- Born: August 17, 1898 McClure, Ohio
- Died: March 2, 1997 (aged 98)
- Education: Wittenberg College; University of Cincinnati College of Medicine;
- Medical career
- Profession: Pediatrician
- Institutions: Temple University School of Medicine

= Waldo Nelson =

American pediatrician (1898–1997)

Waldo Emerson "Bill" Nelson (August 17, 1898 – March 2, 1997) was an American pediatrician who was sometimes referred to as "the father of pediatrics". Nelson authored the leading pediatric textbook (now known as the "Nelson Textbook of Pediatrics") and was a longtime editor of The Journal of Pediatrics. He led the pediatrics department at Temple University School of Medicine.

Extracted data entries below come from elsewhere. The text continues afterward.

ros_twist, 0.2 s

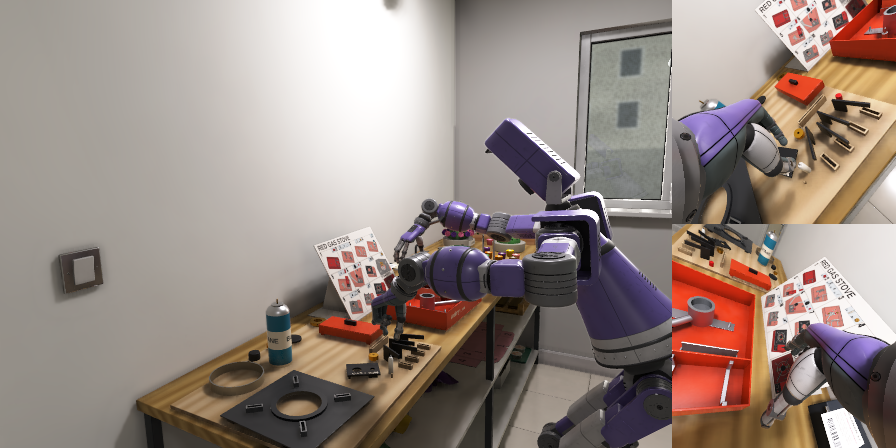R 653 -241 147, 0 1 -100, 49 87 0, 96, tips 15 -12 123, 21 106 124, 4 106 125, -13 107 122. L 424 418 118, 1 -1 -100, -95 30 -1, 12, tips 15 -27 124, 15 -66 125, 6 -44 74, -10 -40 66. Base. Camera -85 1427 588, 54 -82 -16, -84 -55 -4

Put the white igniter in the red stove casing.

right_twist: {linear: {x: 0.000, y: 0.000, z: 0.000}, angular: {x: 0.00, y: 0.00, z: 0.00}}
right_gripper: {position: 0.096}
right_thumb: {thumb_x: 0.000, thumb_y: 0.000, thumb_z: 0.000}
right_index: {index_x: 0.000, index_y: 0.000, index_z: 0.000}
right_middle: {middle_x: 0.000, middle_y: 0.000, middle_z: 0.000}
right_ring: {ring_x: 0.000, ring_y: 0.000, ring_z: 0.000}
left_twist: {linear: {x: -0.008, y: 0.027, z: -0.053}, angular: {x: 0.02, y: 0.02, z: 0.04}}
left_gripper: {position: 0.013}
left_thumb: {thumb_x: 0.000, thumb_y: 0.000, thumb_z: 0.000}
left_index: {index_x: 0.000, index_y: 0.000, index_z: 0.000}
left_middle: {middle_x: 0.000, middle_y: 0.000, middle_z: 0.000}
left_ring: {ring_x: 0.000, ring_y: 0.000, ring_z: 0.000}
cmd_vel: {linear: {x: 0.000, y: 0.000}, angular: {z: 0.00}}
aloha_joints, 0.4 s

==Early life and education==
Waldo Nelson was born in McClure, Ohio in 1898. His father was a pharmacist. He graduated from Wittenberg College. Though his original plan had been to attend business school, the death of Nelson's baby sister inspired him to enter medicine.

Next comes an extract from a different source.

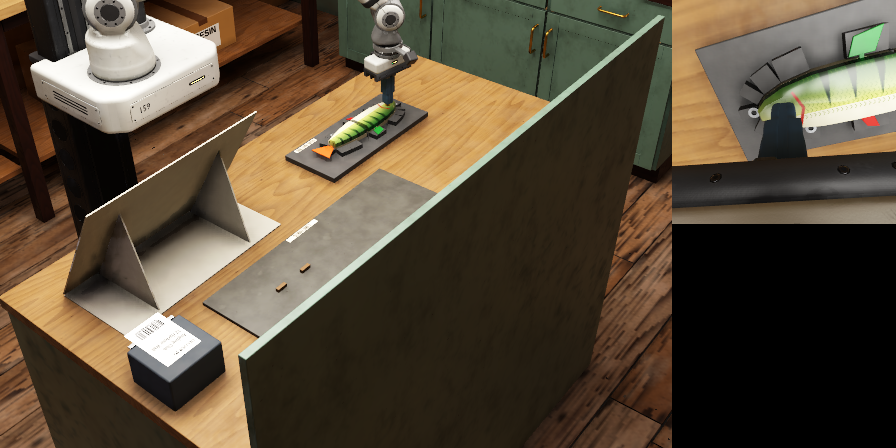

After working at Willys-Overland, Nelson received assistance from an executive at the automobile company and was able to go to medical school. He graduated from University of Cincinnati Medical School in 1926.

== Career ==
After completing an internship and residency in the same city, Nelson joined the staff of Cincinnati Children's Hospital in 1929. He left to work for the medical school at Temple in 1940, where he chaired the pediatrics department until 1964. He also spent time as medical director for St. Christopher's Hospital for Children in Philadelphia from 1947 to 1964.

Nelson was well known for the textbook that he authored for half a century, the Nelson Textbook of Pediatrics. Between 1959 and 1978, he also served as editor for The Journal of Pediatrics. The journal's circulation tripled during his tenure. Nelson practiced medicine into his eighties and continued to attend and speak at meetings in his nineties. He died of a stroke on March 2, 1997.

He received the John Howland Award, the highest honor given by the American Pediatric Society (APS).